Publié le 17 février 2024 08:01:00. Le cinéaste documentaire américain Frédéric Wiseman, figure majeure du genre et observateur impitoyable des institutions, est décédé à l’âge de 96 ans, laissant derrière lui une œuvre monumentale qui a marqué plusieurs générations de réalisateurs.
- Frédéric Wiseman s’est éteint le lundi à Cambridge, dans le Massachusetts.
- Son œuvre, caractérisée par une observation minutieuse et une absence de jugement, a exploré le fonctionnement des institutions américaines et françaises.
- Il a reçu un Oscar d’honneur en 2016 pour l’ensemble de sa carrière.
Frédéric Wiseman, l’un des plus grands noms du cinéma documentaire, s’est éteint à Cambridge, dans le Massachusetts, à l’âge de 96 ans. Sa société de production, Zipporah Films, a annoncé son décès, soulignant que son œuvre constituait « un vaste enregistrement cinématographique des institutions sociales contemporaines et de l’expérience humaine quotidienne, principalement aux États-Unis et en France ». Pendant près de six décennies, il a capturé la complexité du monde qui l’entourait, sans jamais céder à la simplification ou à la condamnation.
Wiseman définissait lui-même son cinéma comme « un cinéma juste envers le peuple, même si cela semble quelque peu pompeux ». Il affirmait ne pas croire à la vérité absolue et refusait d’intervenir dans les sujets de ses films, préférant l’observation à l’idéologie.
« Je n’ai jamais cru à la vérité. Je n’interviens pas dans les sujets de mes films. Je n’ai pas non plus filmé animé par une idéologie préconçue. Celui qui parle de la vérité est un idéologue. »
Frédéric Wiseman
Arrivé au cinéma à l’aube de la synchronisation du son et de l’image, Wiseman a contribué à libérer le documentaire du format rigide des images illustrées par une narration explicative.

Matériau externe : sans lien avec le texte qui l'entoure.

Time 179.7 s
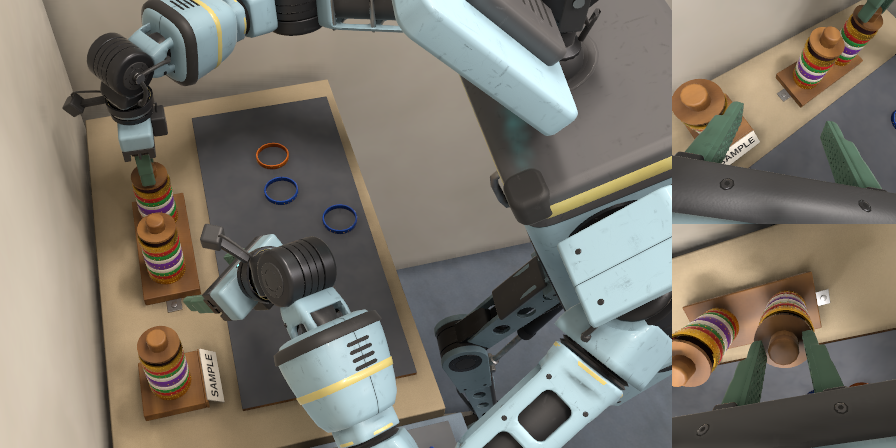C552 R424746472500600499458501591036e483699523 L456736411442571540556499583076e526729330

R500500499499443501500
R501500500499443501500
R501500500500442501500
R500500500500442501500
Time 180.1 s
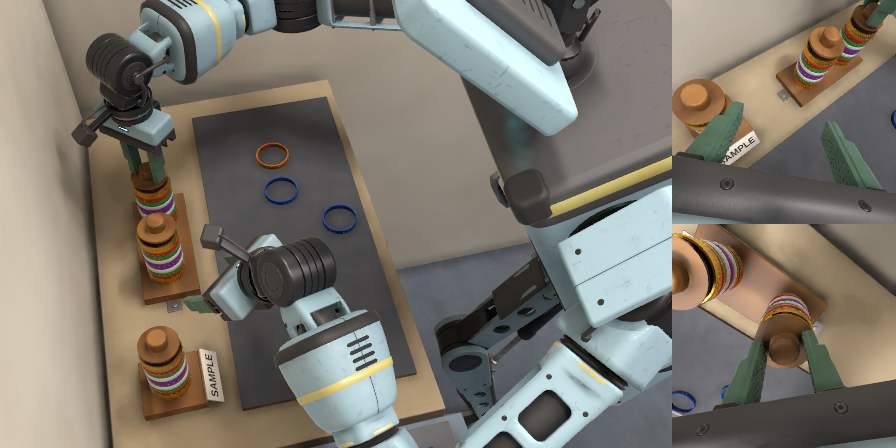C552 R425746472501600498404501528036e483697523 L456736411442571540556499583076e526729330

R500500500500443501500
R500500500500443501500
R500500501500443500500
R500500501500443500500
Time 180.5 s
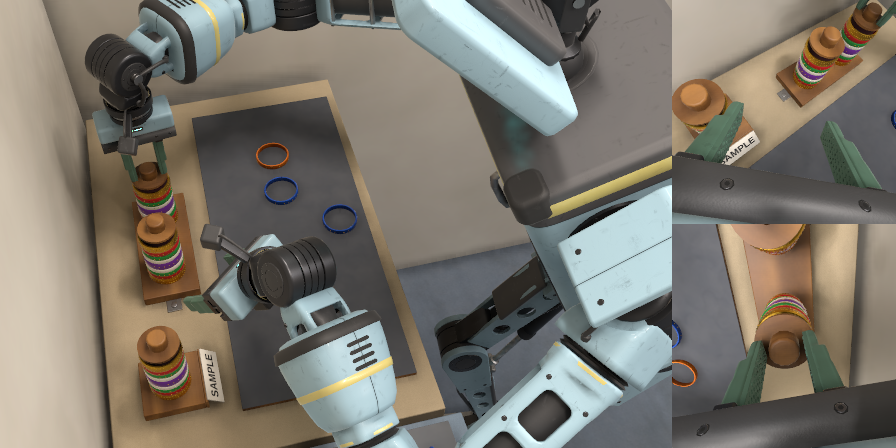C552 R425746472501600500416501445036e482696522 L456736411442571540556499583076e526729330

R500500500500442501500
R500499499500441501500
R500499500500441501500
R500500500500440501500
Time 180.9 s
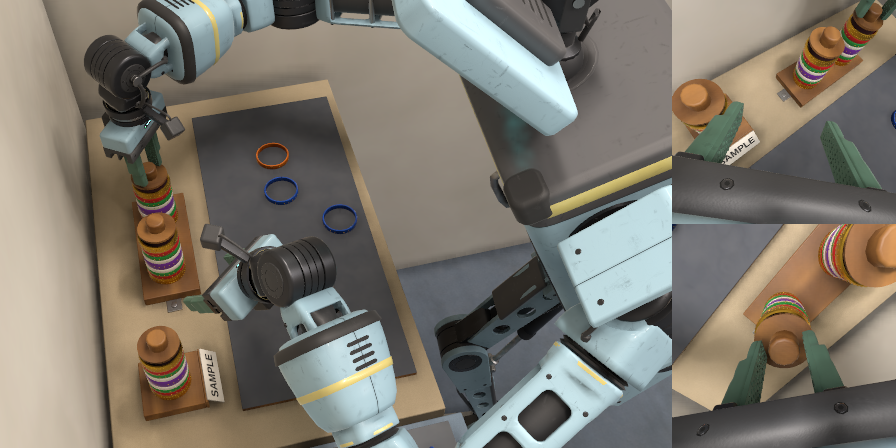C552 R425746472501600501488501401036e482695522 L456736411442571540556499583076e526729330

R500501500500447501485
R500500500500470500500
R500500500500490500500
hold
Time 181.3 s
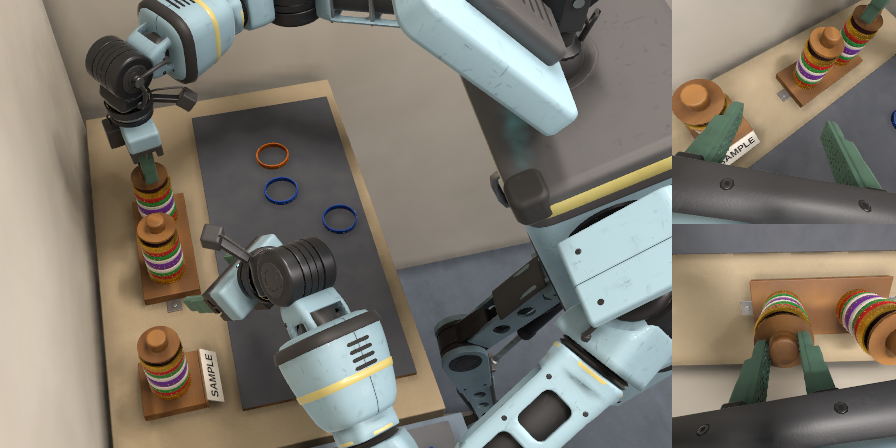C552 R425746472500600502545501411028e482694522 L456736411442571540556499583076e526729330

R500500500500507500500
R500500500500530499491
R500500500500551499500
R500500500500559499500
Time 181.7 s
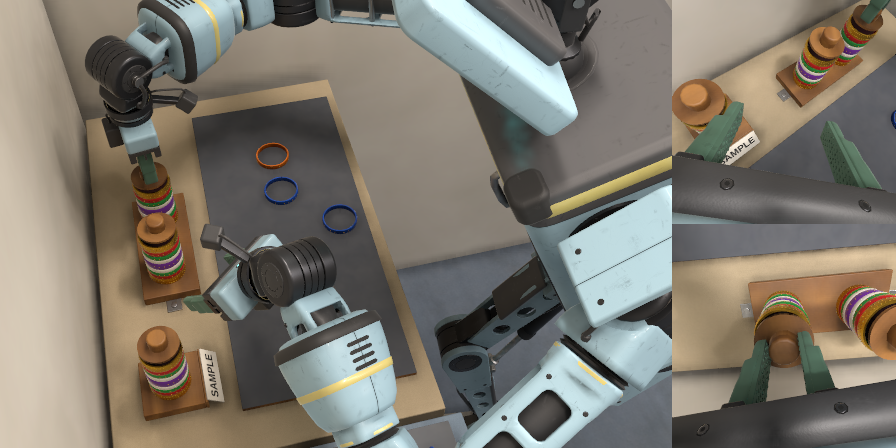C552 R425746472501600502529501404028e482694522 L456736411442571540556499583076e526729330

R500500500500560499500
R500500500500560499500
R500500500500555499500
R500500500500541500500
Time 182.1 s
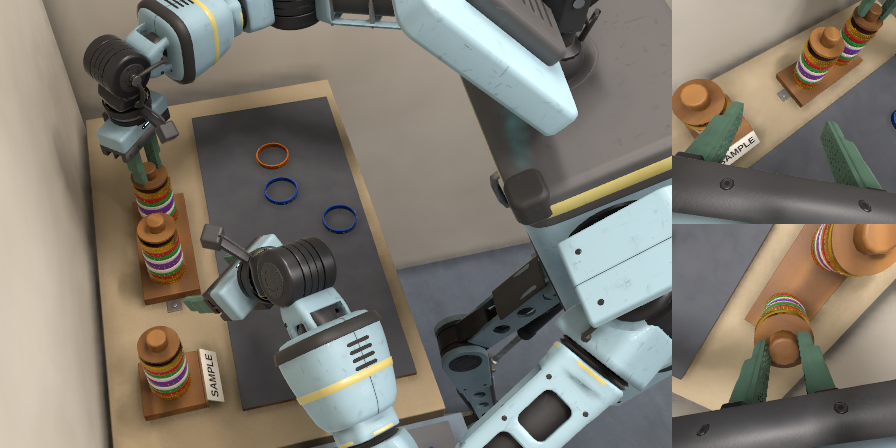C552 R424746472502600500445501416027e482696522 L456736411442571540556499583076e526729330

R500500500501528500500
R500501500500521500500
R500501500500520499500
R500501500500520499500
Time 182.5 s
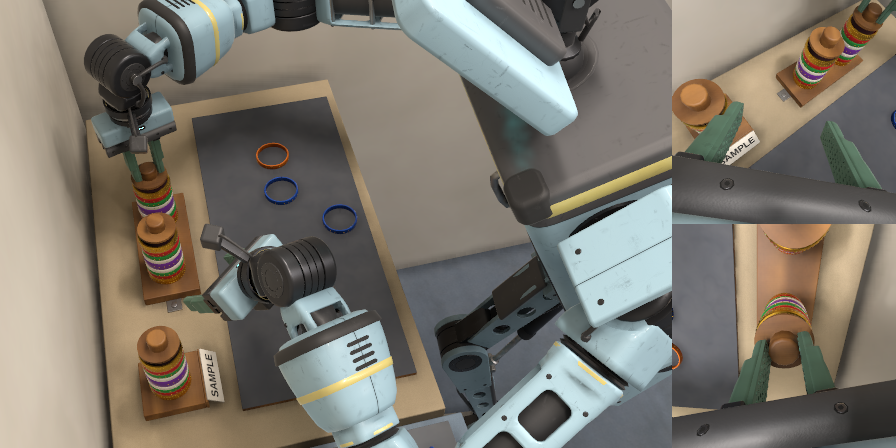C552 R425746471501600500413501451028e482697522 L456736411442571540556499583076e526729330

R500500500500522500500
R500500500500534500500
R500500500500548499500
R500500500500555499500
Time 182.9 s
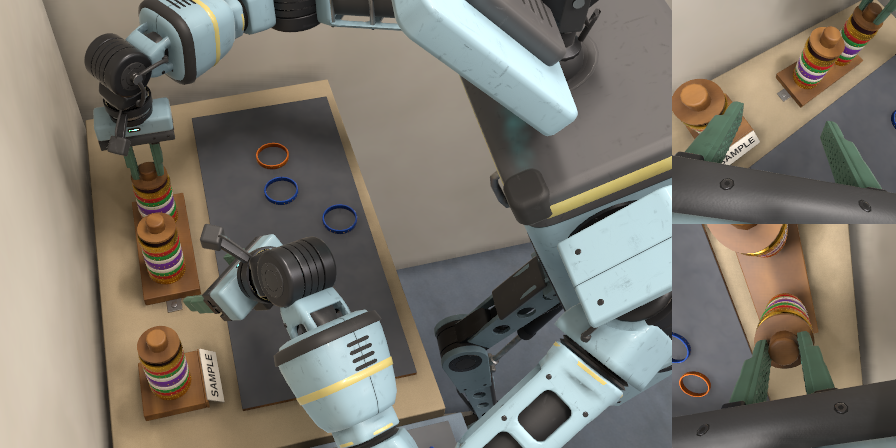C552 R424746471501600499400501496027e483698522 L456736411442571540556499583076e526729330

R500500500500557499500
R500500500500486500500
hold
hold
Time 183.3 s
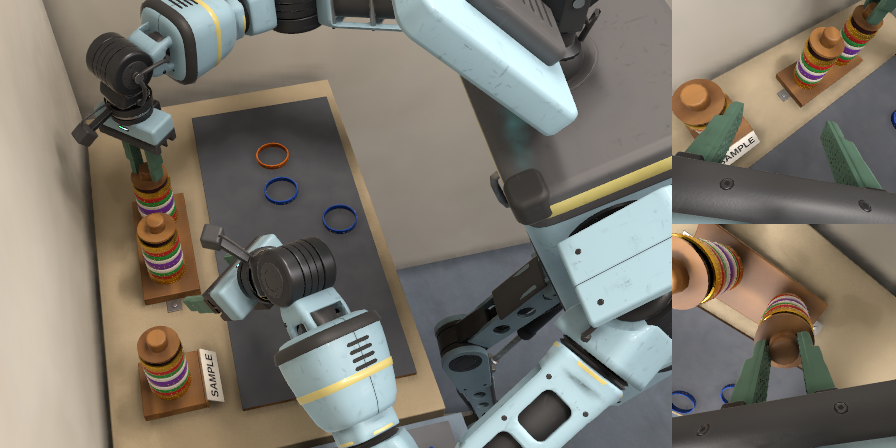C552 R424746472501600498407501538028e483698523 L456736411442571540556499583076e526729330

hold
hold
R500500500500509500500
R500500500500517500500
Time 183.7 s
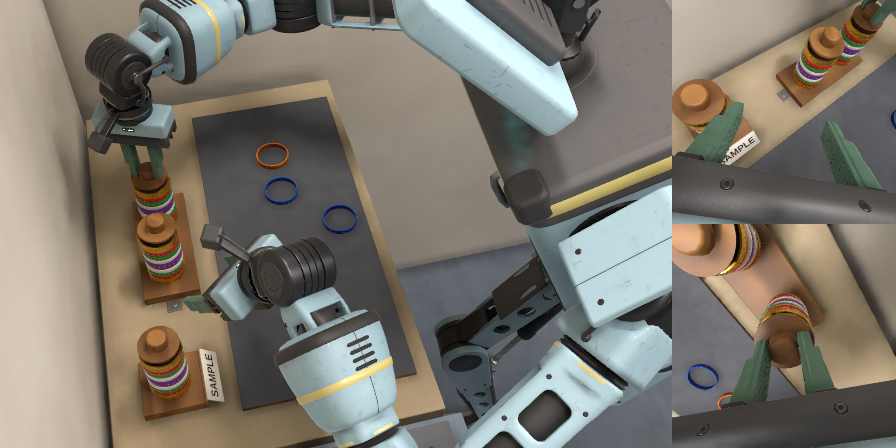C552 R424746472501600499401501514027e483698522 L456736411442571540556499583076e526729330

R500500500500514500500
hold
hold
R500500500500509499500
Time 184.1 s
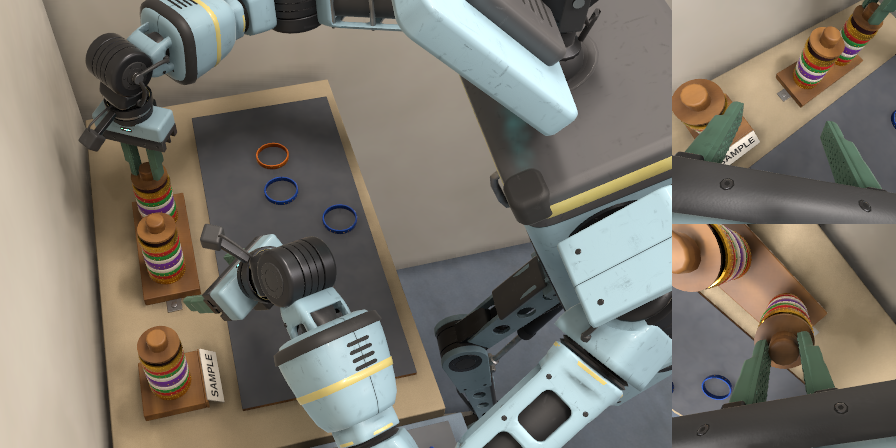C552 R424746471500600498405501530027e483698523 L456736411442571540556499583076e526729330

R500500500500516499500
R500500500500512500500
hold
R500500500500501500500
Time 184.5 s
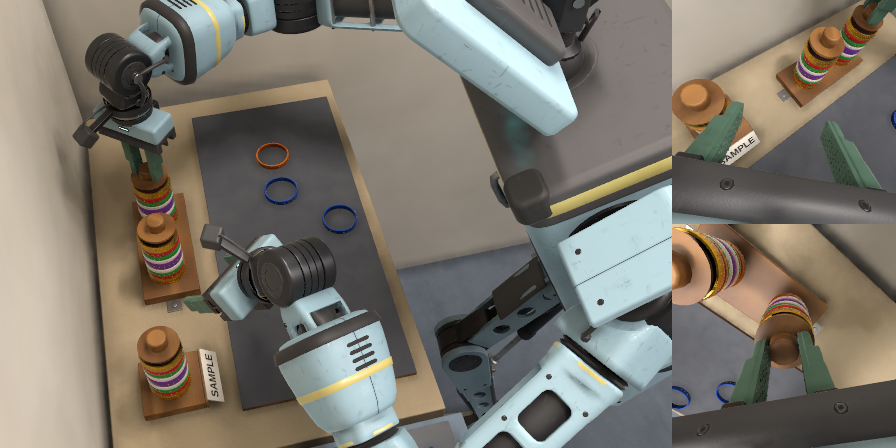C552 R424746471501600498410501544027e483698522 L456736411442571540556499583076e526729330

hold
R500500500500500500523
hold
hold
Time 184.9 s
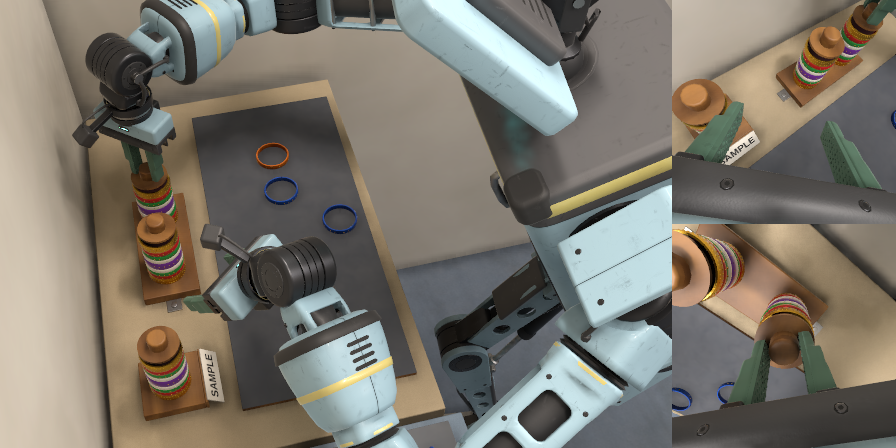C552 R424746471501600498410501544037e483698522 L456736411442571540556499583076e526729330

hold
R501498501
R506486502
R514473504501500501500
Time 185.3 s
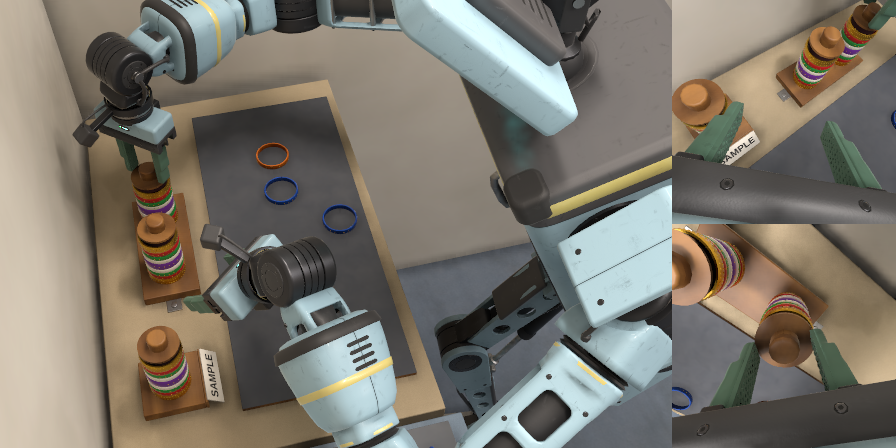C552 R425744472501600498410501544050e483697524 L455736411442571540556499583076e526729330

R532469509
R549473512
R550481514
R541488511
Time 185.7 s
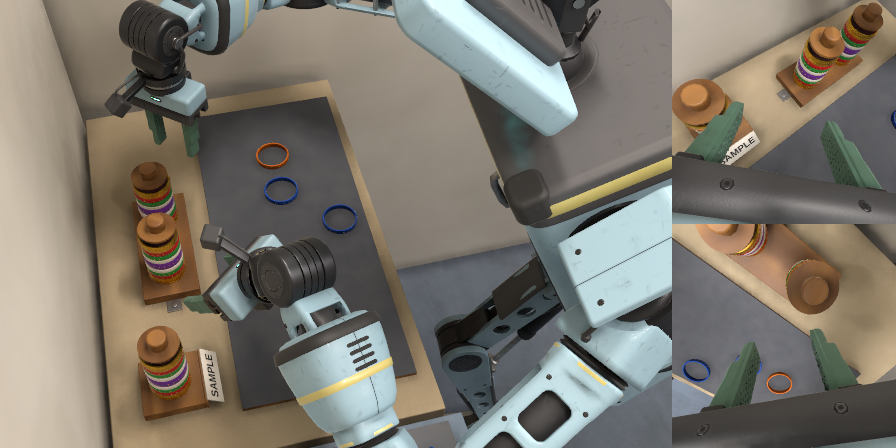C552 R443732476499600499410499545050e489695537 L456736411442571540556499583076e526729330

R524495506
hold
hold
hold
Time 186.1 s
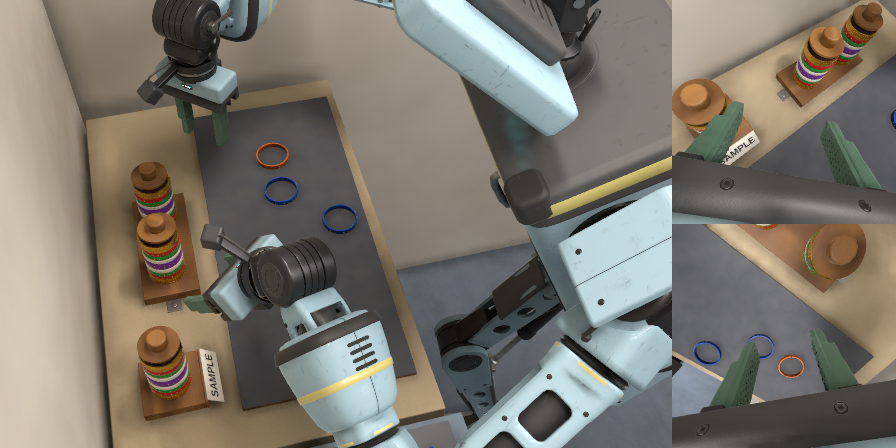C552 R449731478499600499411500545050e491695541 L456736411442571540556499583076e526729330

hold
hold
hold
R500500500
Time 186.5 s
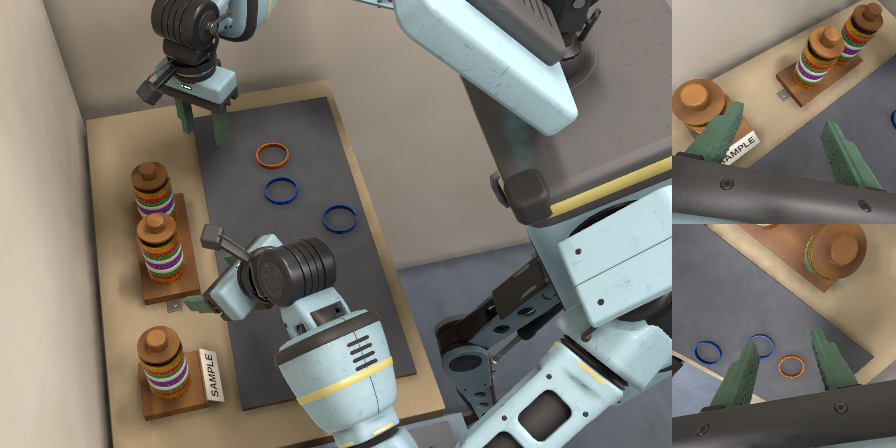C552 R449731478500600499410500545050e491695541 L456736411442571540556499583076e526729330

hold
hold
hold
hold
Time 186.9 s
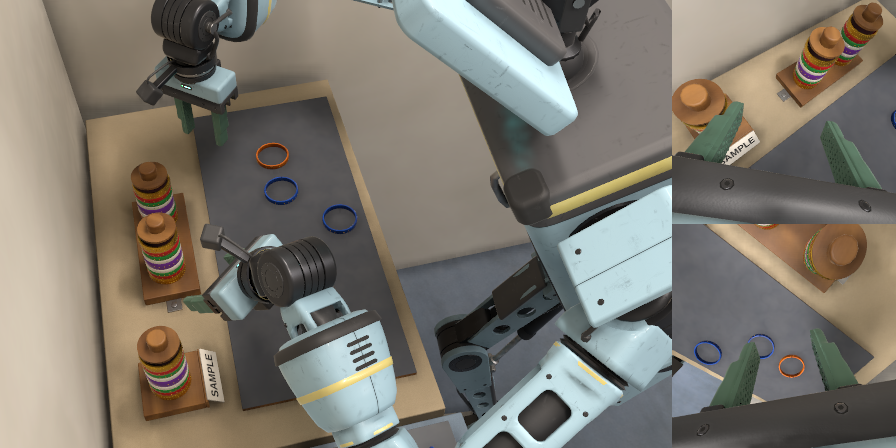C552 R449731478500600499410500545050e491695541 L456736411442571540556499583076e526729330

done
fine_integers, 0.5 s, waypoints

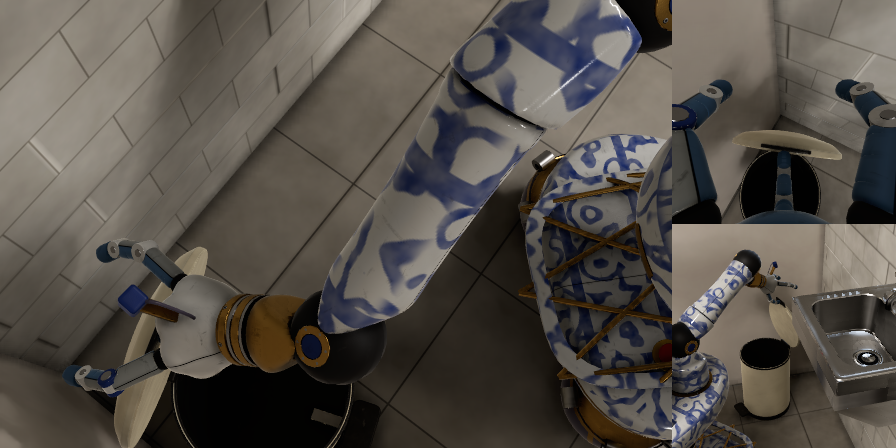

Il privilégiait une approche immersive, laissant les faits parler d’eux-mêmes. Son style, caractérisé par de longs plans-séquences et une équipe réduite – généralement composée de trois personnes – permettait aux sujets de s’habituer à la présence de la caméra et de se comporter le plus naturellement possible. Il passait en moyenne douze semaines sur chaque tournage, convaincu que la patience était essentielle pour capturer la réalité sans la déformer.

Ses premiers films se concentraient sur les institutions publiques et leur fonctionnement interne. Des hôpitaux psychiatriques, comme dans son œuvre controversée Les Folies de Titicut (1967) – qui lui valut des poursuites judiciaires et une interdiction de diffusion pendant 22 ans – aux services de police, en passant par les lycées et les hôpitaux généraux, Wiseman a scruté les rouages de la société américaine. Il a également exploré d’autres univers, comme le ballet de l’Opéra de Paris, la British National Gallery ou encore le quartier new-yorkais de Jackson Heights. Il ne cherchait pas à dénoncer, mais à observer et à documenter, laissant au spectateur le soin de tirer ses propres conclusions.

Son éthique artistique reposait sur l’observation et l’invisibilité du documentariste. Au montage, il construisait patiemment chaque film, accordant une attention particulière au rythme et à la structure. Il vérifiait même les séquences rejetées, par crainte d’avoir omis un élément important. Son dernier documentaire, Le Superbe Menu, présenté au festival de Venise en 2023, témoignait de sa curiosité insatiable et de son regard acéré sur le monde.
Wiseman a également exploré des thèmes tels que la santé et la mortalité, avec des films comme Sourd (1986), Aveugle (1987) et Près de la mort (1989). Plus récemment, il s’est intéressé à des sujets variés, comme la Bibliothèque publique de New York , l’industrie de la viande du Midwest américain ou encore l’hôtel de ville de Boston. Il affirmait que ses films étaient aussi intelligents que le spectateur qui les regardait, et soulignait que la plupart de ses documentaires étaient financés par les institutions qu’il filmait, ce qui ne compromettait pas, selon lui, son indépendance d’esprit.

Professeur de droit de formation, Wiseman s’est tourné vers le cinéma par ennui, mais a rapidement trouvé sa voie. Il a réalisé en moyenne un documentaire par an, laissant derrière lui une œuvre riche et diversifiée qui a influencé de nombreux réalisateurs. Son approche unique, son regard lucide et son refus de tout jugement en ont fait une figure incontournable du cinéma documentaire.